Vonnegut’s Rules for Writing
O.k. I know this has been posted a million times on other websites. But these eight rules could really change your life. Or at least your writing. And that makes them the perfect subject for the first real post of Weekly Writing Assignment.
Kurt Vonnegut, rest his soul, was one of the most gifted, brilliant writers of the last 50 years. If you’ve never heard of him, I highly recommend Mother Night (my personal favorite, though not a very typical Vonnegut novel), Galapagos, Cat’s Craddle, Breakfast of Champions, and his most well-known novel, Slaughterhouse Five.
So, without further ado, Vonnegut’s Rules for Writing:
- Use the time of a total stranger in such a way that he or she will not feel the time was wasted.
- Give the reader at least one character he or she can root for.
- Every character should want something, even if it is only a glass of water.
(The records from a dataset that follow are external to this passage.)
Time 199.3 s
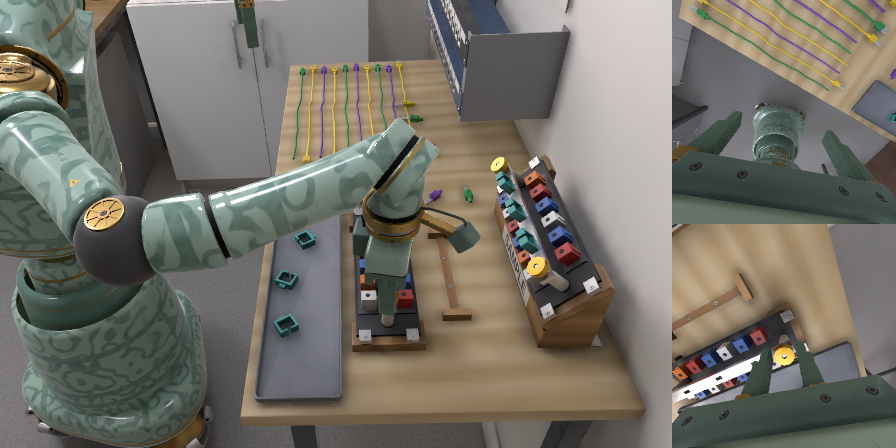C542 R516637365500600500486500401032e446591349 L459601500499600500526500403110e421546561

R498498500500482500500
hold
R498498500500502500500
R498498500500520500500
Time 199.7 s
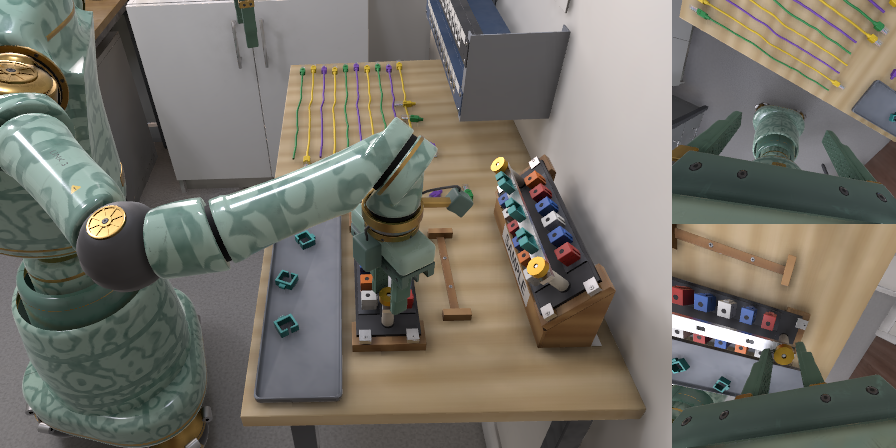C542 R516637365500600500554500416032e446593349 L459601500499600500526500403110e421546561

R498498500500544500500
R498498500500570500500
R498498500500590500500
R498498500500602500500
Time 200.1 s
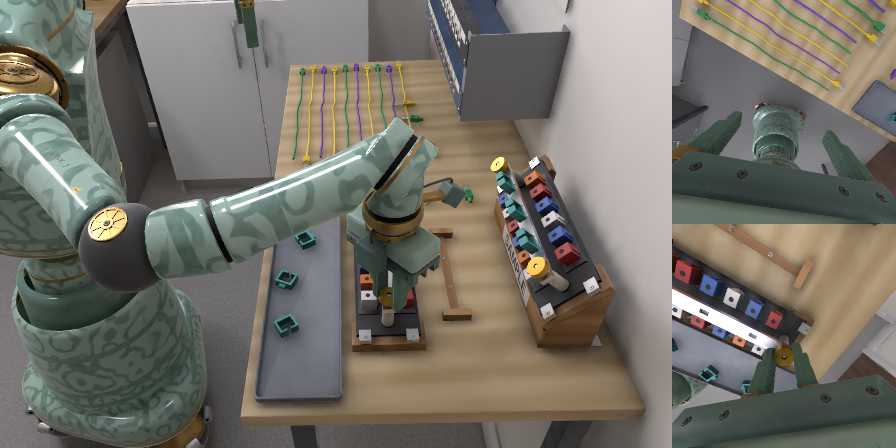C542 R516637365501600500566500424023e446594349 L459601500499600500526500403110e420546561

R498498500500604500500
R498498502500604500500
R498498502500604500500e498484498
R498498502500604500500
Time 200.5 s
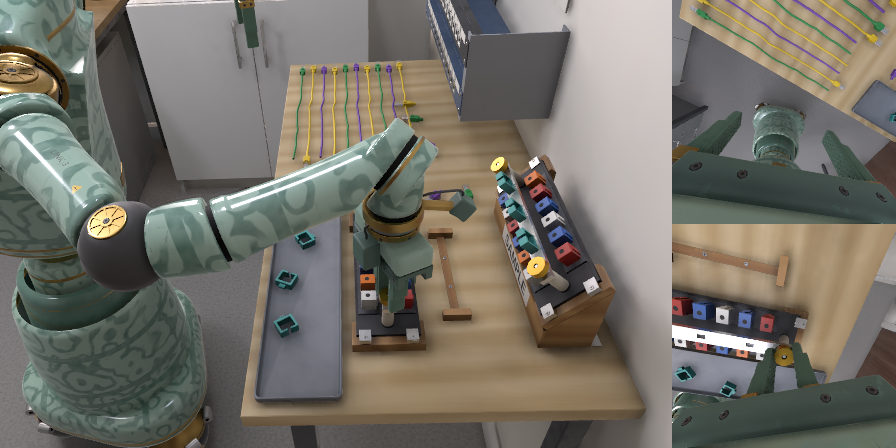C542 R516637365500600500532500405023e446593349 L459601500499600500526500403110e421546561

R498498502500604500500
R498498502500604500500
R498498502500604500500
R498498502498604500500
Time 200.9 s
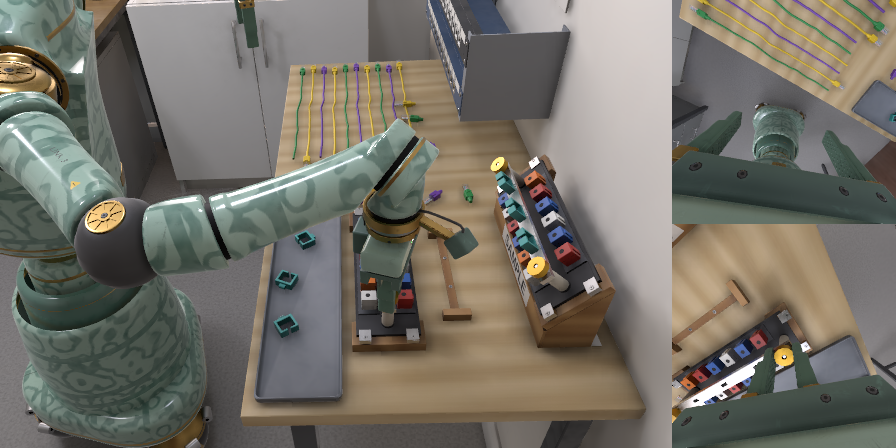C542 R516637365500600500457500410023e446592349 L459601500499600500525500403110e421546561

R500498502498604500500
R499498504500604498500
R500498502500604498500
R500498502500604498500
- Every sentence must do one of two things—reveal character or advance the action.
- Start as close to the end as possible.
- Be a sadist. No matter sweet and innocent your leading characters, make awful things happen to them—in order that the reader may see what they are made of.
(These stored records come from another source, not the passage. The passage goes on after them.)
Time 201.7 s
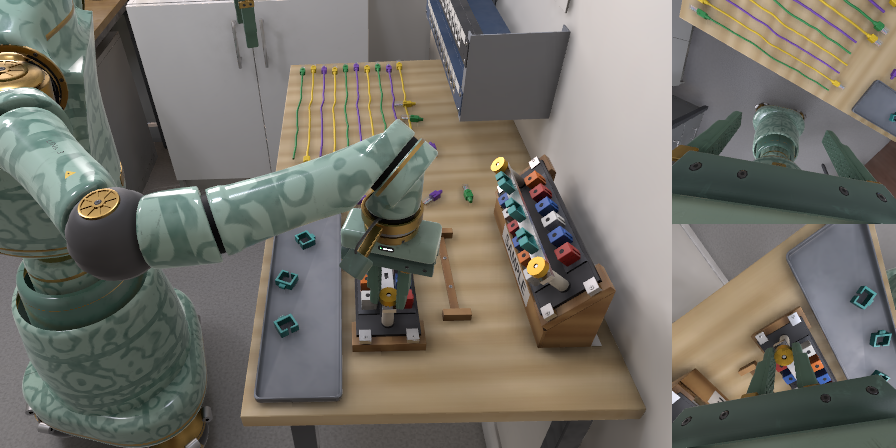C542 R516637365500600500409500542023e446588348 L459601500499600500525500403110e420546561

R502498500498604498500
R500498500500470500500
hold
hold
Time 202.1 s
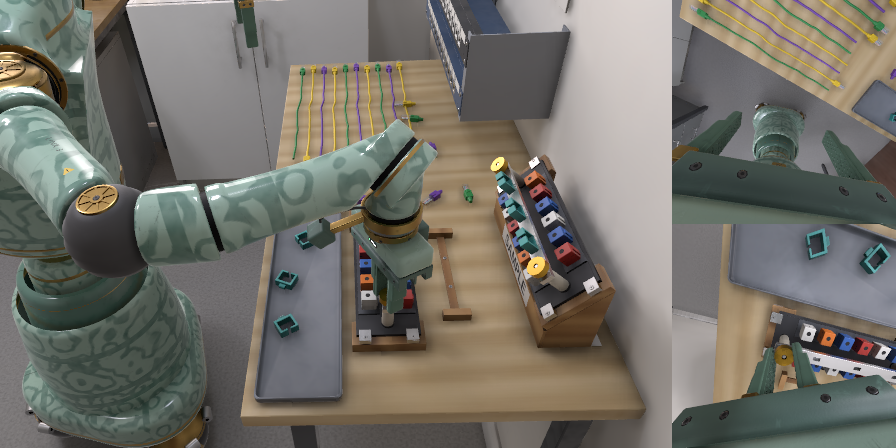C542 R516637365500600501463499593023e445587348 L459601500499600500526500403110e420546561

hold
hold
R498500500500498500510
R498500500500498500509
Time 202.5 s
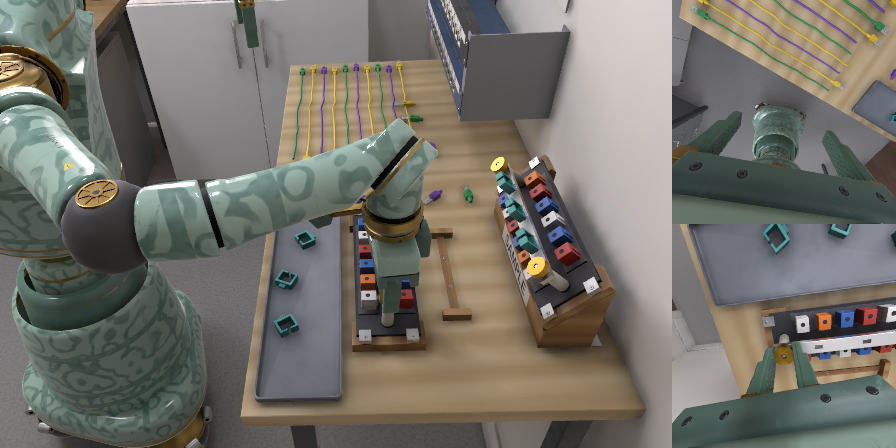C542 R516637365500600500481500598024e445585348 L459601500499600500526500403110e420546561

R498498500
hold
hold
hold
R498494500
- Write to please just one person. If you open a window and make love to the world, so to speak, your story will get pneumonia.
- Give your readers as much information as possible as soon as possible. To heck with suspense. Readers should have such complete understanding of what is going on, where and why, that they could finish the story themselves, should cockroaches eat the last few pages.
Vonnegut also added:
The greatest American short story writer of my generation was Flannery O’Connor (1925-1964). She broke practically every one of my rules but the first. Great writers tend to do that.



















July 23rd, 2009 at 11:23 am
Vonnegut also said a novelist is a person who can sit for a long time.